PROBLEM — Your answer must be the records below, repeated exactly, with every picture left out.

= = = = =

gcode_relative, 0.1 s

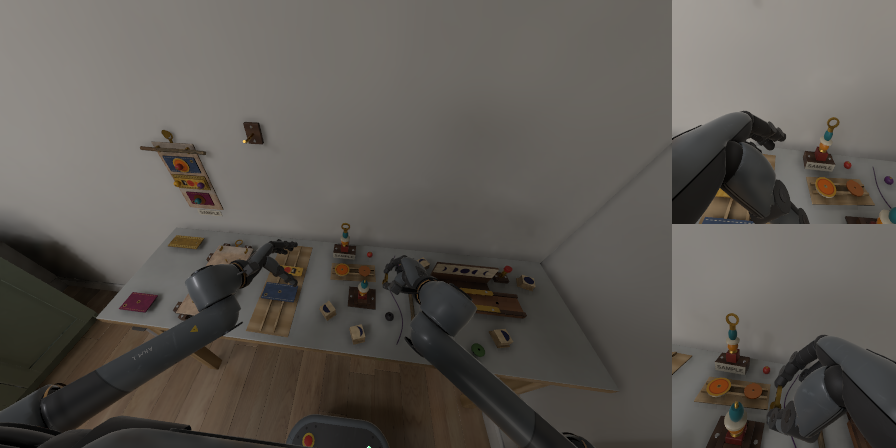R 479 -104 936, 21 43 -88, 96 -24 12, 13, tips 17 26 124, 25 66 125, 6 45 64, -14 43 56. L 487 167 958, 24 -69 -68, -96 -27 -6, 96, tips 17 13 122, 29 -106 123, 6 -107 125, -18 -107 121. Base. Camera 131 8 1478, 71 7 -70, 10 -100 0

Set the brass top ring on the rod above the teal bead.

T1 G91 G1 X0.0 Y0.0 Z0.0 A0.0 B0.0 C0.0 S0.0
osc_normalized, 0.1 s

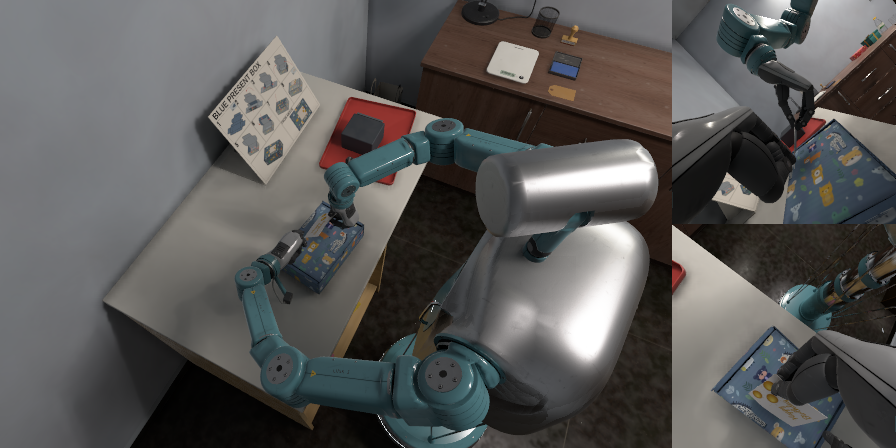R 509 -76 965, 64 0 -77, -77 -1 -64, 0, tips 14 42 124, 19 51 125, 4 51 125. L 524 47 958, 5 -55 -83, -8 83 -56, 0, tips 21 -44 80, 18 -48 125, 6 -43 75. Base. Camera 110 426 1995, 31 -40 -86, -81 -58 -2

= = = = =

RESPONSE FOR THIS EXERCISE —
gcode_relative, 0.1 s

R 479 -104 936, 21 43 -88, 96 -24 12, 13, tips 17 26 124, 25 66 125, 6 45 64, -14 43 56. L 487 167 958, 24 -69 -68, -96 -27 -6, 96, tips 17 13 122, 29 -106 123, 6 -107 125, -18 -107 121. Base. Camera 131 8 1478, 71 7 -70, 10 -100 0

Set the brass top ring on the rod above the teal bead.

T1 G91 G1 X0.0 Y0.0 Z0.0 A0.0 B0.0 C0.0 S0.0
osc_normalized, 0.1 s

R 509 -76 965, 64 0 -77, -77 -1 -64, 0, tips 14 42 124, 19 51 125, 4 51 125. L 524 47 958, 5 -55 -83, -8 83 -56, 0, tips 21 -44 80, 18 -48 125, 6 -43 75. Base. Camera 110 426 1995, 31 -40 -86, -81 -58 -2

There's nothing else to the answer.